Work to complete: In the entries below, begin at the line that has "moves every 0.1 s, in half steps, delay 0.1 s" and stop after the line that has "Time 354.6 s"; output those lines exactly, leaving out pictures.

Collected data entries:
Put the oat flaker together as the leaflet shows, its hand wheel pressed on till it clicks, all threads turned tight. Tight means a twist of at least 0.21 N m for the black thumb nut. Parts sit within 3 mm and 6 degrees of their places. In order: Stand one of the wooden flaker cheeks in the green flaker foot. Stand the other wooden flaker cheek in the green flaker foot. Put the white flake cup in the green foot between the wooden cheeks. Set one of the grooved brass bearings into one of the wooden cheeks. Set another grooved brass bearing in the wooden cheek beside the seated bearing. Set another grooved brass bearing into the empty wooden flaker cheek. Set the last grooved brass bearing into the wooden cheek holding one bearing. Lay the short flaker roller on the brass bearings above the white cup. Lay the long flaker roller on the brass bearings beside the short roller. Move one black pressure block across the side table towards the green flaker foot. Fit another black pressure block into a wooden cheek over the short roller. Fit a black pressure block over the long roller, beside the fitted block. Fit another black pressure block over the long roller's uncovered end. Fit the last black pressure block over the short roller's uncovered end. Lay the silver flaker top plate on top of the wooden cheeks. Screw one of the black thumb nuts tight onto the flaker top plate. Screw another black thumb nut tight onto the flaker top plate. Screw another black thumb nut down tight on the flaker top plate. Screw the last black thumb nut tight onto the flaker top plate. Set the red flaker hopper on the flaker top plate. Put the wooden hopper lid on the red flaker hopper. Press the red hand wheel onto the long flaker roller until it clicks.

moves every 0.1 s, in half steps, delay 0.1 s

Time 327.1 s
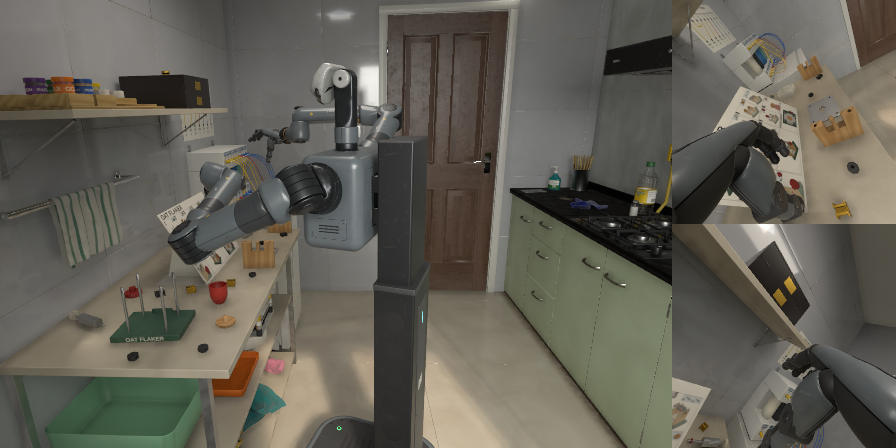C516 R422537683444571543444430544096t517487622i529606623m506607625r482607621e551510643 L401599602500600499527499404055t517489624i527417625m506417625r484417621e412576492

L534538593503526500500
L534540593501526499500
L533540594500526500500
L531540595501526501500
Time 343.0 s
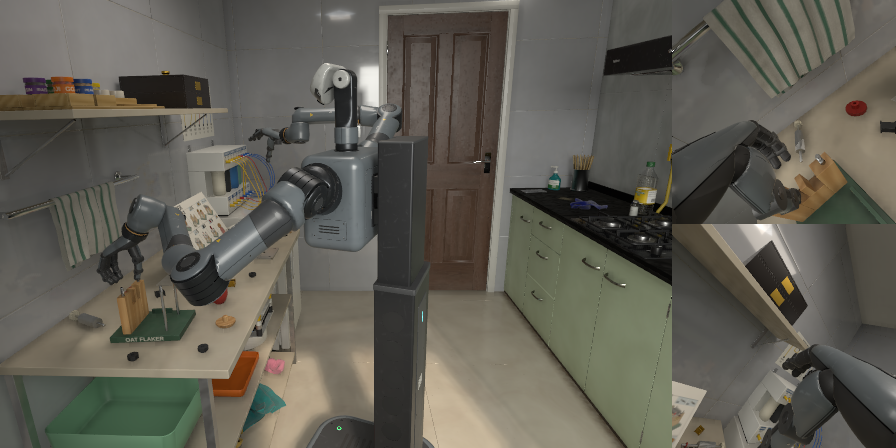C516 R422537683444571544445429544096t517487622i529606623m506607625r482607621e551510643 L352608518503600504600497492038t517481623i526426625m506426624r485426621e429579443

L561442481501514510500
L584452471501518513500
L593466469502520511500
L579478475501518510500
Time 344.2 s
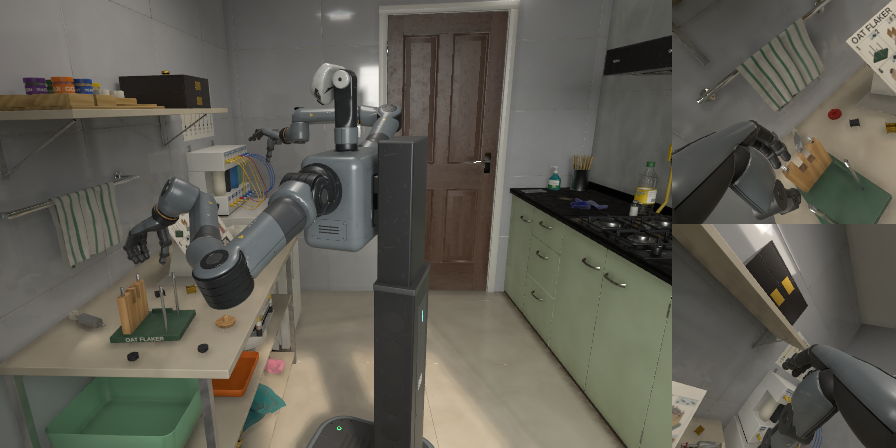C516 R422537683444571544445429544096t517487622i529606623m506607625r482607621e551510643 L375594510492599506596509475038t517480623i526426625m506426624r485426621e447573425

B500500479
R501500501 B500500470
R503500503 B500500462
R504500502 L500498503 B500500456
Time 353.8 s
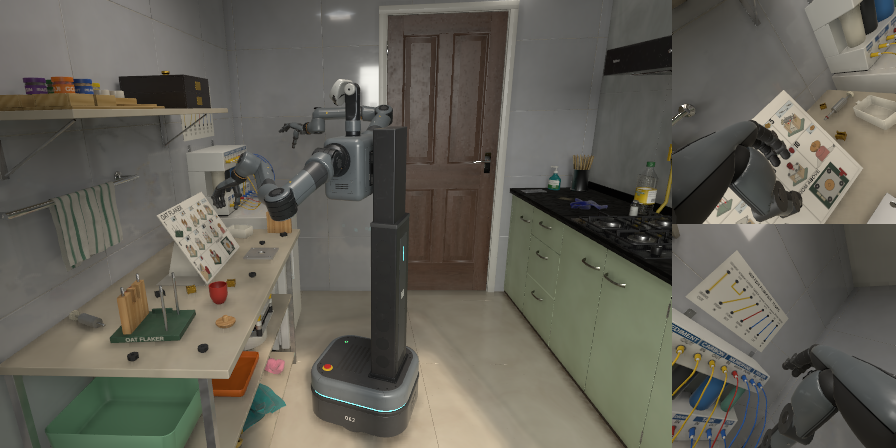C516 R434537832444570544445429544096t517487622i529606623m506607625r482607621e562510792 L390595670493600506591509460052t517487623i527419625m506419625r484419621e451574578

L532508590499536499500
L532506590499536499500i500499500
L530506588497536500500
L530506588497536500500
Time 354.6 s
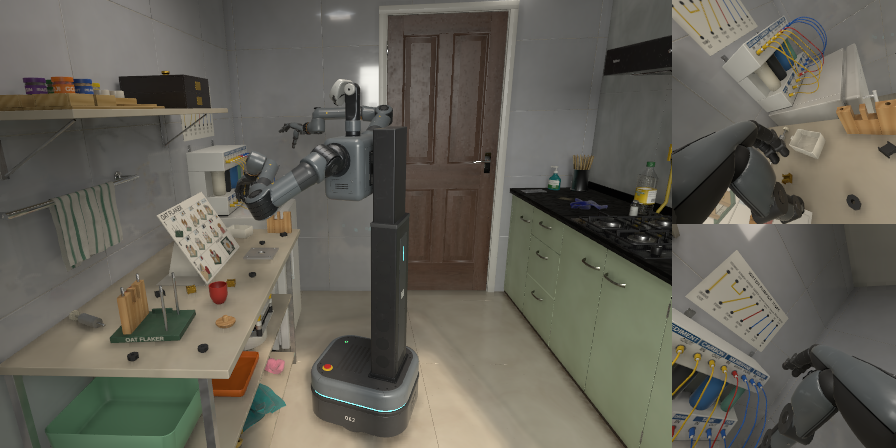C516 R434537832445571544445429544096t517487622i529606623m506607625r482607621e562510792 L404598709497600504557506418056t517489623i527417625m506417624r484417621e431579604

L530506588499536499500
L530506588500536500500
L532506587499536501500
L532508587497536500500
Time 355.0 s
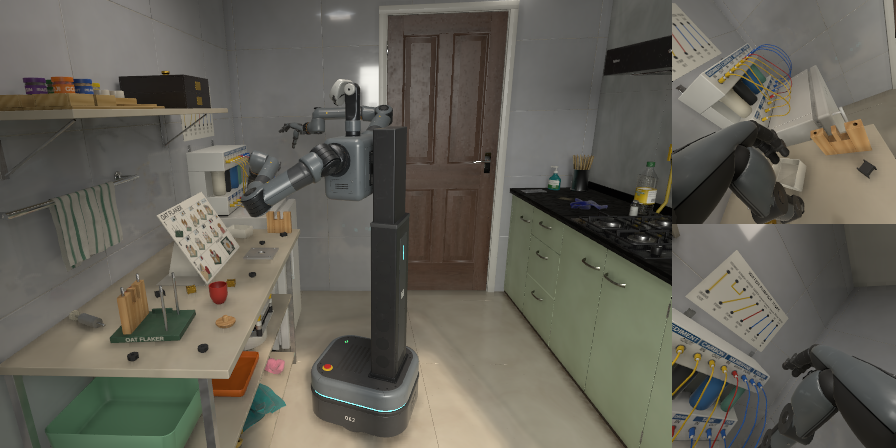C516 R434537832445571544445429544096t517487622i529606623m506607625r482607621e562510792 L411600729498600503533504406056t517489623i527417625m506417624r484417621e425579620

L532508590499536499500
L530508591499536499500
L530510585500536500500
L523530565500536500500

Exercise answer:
moves every 0.1 s, in half steps, delay 0.1 s

Time 327.1 s
C516 R422537683444571543444430544096t517487622i529606623m506607625r482607621e551510643 L401599602500600499527499404055t517489624i527417625m506417625r484417621e412576492

L534538593503526500500
L534540593501526499500
L533540594500526500500
L531540595501526501500
Time 343.0 s
C516 R422537683444571544445429544096t517487622i529606623m506607625r482607621e551510643 L352608518503600504600497492038t517481623i526426625m506426624r485426621e429579443

L561442481501514510500
L584452471501518513500
L593466469502520511500
L579478475501518510500
Time 344.2 s
C516 R422537683444571544445429544096t517487622i529606623m506607625r482607621e551510643 L375594510492599506596509475038t517480623i526426625m506426624r485426621e447573425

B500500479
R501500501 B500500470
R503500503 B500500462
R504500502 L500498503 B500500456
Time 353.8 s
C516 R434537832444570544445429544096t517487622i529606623m506607625r482607621e562510792 L390595670493600506591509460052t517487623i527419625m506419625r484419621e451574578

L532508590499536499500
L532506590499536499500i500499500
L530506588497536500500
L530506588497536500500
Time 354.6 s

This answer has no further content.